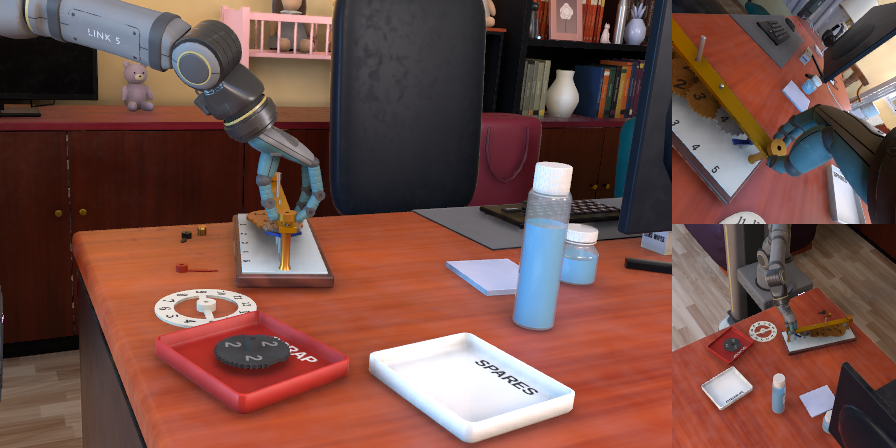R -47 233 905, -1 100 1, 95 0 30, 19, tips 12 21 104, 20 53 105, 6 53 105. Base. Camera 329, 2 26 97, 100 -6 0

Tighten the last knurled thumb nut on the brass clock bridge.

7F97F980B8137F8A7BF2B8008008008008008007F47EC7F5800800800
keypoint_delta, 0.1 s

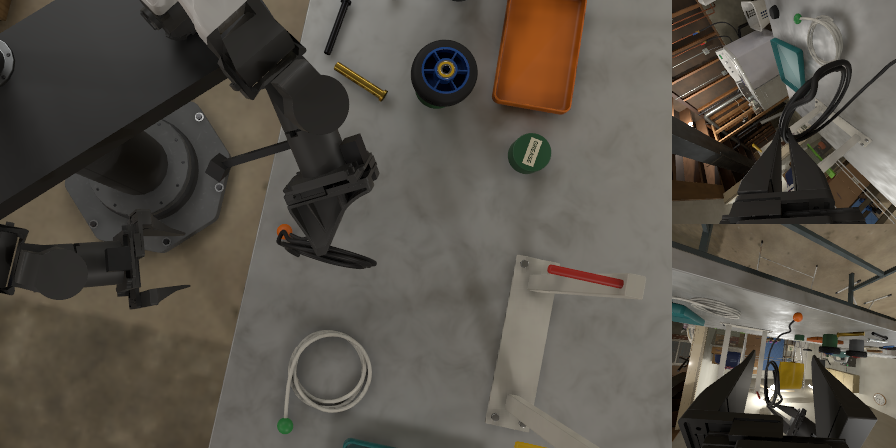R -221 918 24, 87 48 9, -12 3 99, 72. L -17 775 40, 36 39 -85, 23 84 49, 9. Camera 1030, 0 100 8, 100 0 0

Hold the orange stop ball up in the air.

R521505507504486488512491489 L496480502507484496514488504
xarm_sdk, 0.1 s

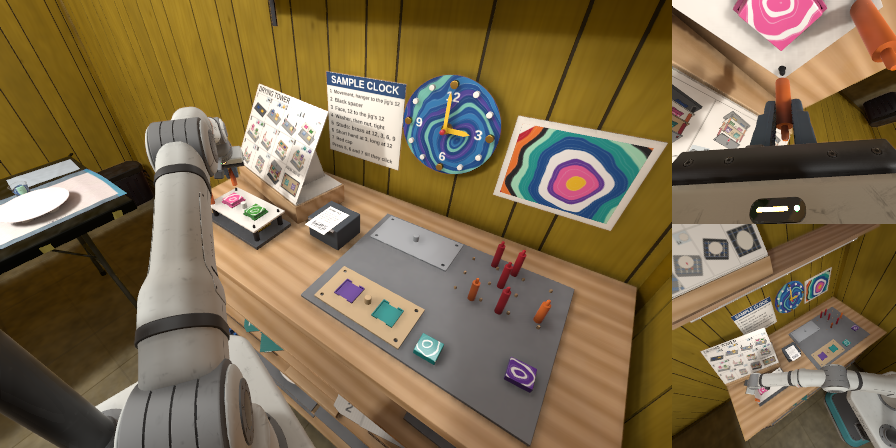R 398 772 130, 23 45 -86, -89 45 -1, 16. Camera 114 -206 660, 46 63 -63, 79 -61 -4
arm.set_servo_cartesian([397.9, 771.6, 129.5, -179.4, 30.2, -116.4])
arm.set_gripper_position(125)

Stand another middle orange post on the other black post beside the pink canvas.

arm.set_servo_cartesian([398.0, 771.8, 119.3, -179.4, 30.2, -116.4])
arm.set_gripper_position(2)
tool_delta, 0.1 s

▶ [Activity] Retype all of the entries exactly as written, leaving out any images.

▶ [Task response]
R -47 233 905, -1 100 1, 95 0 30, 19, tips 12 21 104, 20 53 105, 6 53 105. Base. Camera 329, 2 26 97, 100 -6 0

Tighten the last knurled thumb nut on the brass clock bridge.

7F97F980B8137F8A7BF2B8008008008008008007F47EC7F5800800800
keypoint_delta, 0.1 s

R -221 918 24, 87 48 9, -12 3 99, 72. L -17 775 40, 36 39 -85, 23 84 49, 9. Camera 1030, 0 100 8, 100 0 0

Hold the orange stop ball up in the air.

R521505507504486488512491489 L496480502507484496514488504
xarm_sdk, 0.1 s

R 398 772 130, 23 45 -86, -89 45 -1, 16. Camera 114 -206 660, 46 63 -63, 79 -61 -4
arm.set_servo_cartesian([397.9, 771.6, 129.5, -179.4, 30.2, -116.4])
arm.set_gripper_position(125)

Stand another middle orange post on the other black post beside the pink canvas.

arm.set_servo_cartesian([398.0, 771.8, 119.3, -179.4, 30.2, -116.4])
arm.set_gripper_position(2)
tool_delta, 0.1 s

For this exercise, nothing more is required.